Menteri Agama Nasaruddin Umar menyampaikan bahwa penentuan awal Ramadan dilakukan dengan menggabungkan metode hisab dan rukyatul hilal. Berdasarkan hasil perhitungan astronomi dan laporan pemantauan di berbagai daerah, hilal tidak terlihat di seluruh wilayah Indonesia.
“Posisi hilal rata-rata berada di bawah ufuk, sehingga tidak memenuhi kriteria visibilitas yang ditetapkan. Dengan demikian, 1 Ramadan 1447 Hijriah jatuh pada Kamis, 19 Februari 2026,” ujar Nasaruddin dalam konferensi pers.
Data hisab menunjukkan ketinggian hilal berada pada kisaran minus 1 hingga minus 2,4 derajat di berbagai wilayah Indonesia. Kondisi ini tidak memenuhi kriteria MABIMS yang mensyaratkan tinggi hilal minimal 3 derajat dan elongasi 6,4 derajat.

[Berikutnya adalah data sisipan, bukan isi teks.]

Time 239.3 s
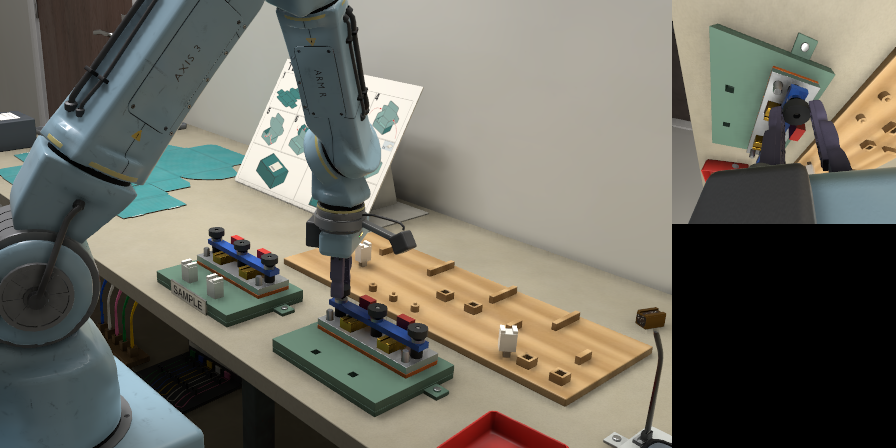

Karena hilal tidak mungkin terlihat, bulan Sya’ban 1447 H digenapkan menjadi 30 hari (istikmal). Dengan demikian, umat Islam di Indonesia memulai ibadah puasa secara serentak pada 19 Februari 2026.
Baca Juga: Hasil Sidang Isbat Kemenag RI: 1 Ramadan 1447 H Jatuh pada 19 Februari 2026, Puasa Dimulai Serentak
Di Aceh, hasil rukyatul hilal di Observatorium Tgk. Chiek Kuta Karang juga memastikan hilal berada di bawah ufuk. Kondisi serupa dilaporkan dari berbagai titik pemantauan lain di Tanah Air.